Сергей поднес палец к губам, призывая жену к молчанию. В его взгляде застыли мольба и смятение. Глаза девочки были закрыты. Она почти не дышала. По щекам ее катились прозрачные бусинки слез. Ира закусила губы. Пальцы рук судорожно впились в колени и побелели. Ребенок открыл глаза и в недоумении потрогал мокрые щеки, но будто что-то вспомнив, теснее прижался к Сергею и срывающимся от волнения хриплым шепотом проговорил:
- Мама, что ты играла?
Ирина вздрогнула, ахнула и, пытаясь загнать невольное восклицание обратно, зажала рот рукой.
Мама? - девочка протянула к ней руки.
Ирина схватила их и медленно опустилась на колени рядом с креслом. Она уткнулась лицом в детские ладошки и беззвучно заплакала.
- Так, милые дамы, с вами не соскучишься! - подчеркнуто грубовато пробасил Сергей, но голос его предательски дрогнул.
- Папа? - почувствовав его состояние, тревожно спросила девочка.

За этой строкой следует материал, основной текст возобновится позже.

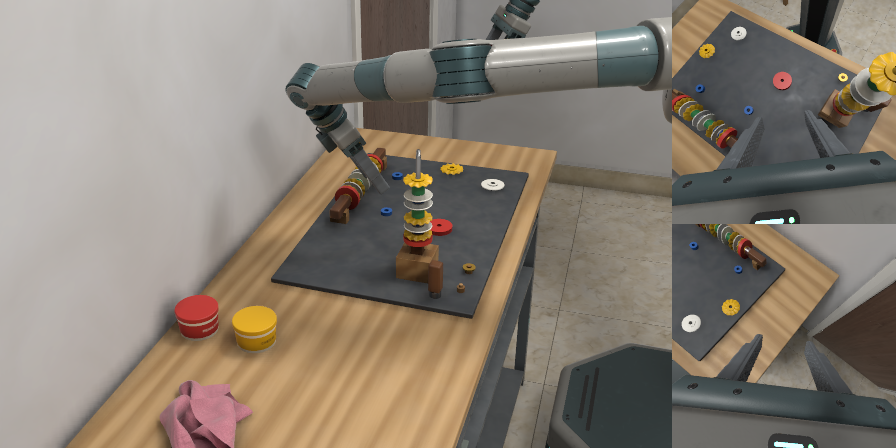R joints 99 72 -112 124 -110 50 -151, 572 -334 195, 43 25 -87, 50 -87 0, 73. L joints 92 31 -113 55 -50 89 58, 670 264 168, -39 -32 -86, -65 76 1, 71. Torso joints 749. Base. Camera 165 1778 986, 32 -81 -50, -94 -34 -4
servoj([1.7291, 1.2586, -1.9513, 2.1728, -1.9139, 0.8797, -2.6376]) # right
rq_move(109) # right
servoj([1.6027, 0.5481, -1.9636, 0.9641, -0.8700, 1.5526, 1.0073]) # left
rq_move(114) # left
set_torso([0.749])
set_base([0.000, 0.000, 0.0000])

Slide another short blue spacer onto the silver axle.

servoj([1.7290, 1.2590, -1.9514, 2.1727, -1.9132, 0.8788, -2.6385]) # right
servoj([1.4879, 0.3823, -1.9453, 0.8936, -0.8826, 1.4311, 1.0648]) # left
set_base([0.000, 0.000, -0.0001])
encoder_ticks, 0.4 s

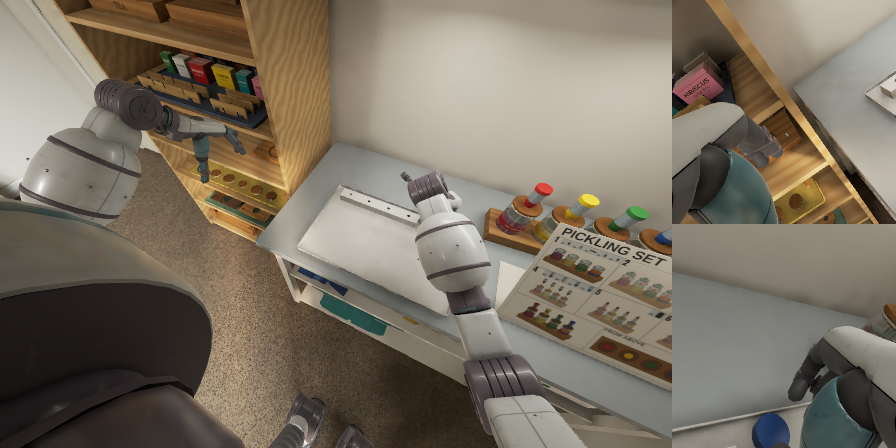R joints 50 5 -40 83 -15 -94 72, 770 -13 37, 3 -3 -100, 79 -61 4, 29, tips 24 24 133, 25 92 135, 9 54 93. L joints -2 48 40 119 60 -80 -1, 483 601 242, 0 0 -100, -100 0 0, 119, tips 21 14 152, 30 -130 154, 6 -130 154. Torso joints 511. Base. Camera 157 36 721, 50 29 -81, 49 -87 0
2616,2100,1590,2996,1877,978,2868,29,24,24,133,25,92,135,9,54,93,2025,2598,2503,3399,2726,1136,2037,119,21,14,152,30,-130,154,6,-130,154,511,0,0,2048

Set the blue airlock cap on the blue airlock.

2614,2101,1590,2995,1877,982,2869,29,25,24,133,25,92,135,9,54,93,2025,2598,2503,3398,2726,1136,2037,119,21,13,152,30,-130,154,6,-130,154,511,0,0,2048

Тут уж не выдержал Сергей. Он сгреб обоих в охапку и они долго сидели втроем, прижавшись друг к другу, молчаливые и счастливые. Их "Аглашка-букашка", их любимый и боготворимый ими "Огонек" впервые назвал Ирину и Сергея Папой и Мамой. Им казалось, что все тревоги и несчастья позади, но судьбе было угодно иное...
За два часа до прихода гостей супруги наряжали девочку. У нее были длинные, пушистые волосы, которые Ирина заплетала в толстую косу, венчая ее голубым или зеленым бантом. Сегодня же, в честь праздника, Ирина впервые вплела ей белый бант. Повертев ребенка, оценив, Сергей, с этого дня "папа", радостно подытожил, обращаясь к жене:
- Не обижайся, мать, но нынче все мужчины будут у ног нашей дочери.
- Какие обиды! - глаза Ирины, с этого дня "мамы", лучились невыразимым счастьем.
- Папа, а мне идет белый бант?
Сергей вопросительно посмотрел на жену. В ответ она молча покачала головой.
- Почему ты решила, что он - белый?
- Но ведь он же и вправду белый! - упорно настаивала девочка.
- А тебе какой хотелось бы? - пришел в себя Сергей.
- Голубой, мой любимый, - ответил ребенок.
Ирина принесла бант и принялась заново переплетать косу.
- Пойду покурю, - Сергей бросил на жену многозначительный взгляд и покачал головой.
- Ну вот, так, как ты хотела, - Ира прижала девочку и крепко поцеловала.
В комнату вернулся Сергей. С укором глянул на жену и перевел взгляд на ребенка.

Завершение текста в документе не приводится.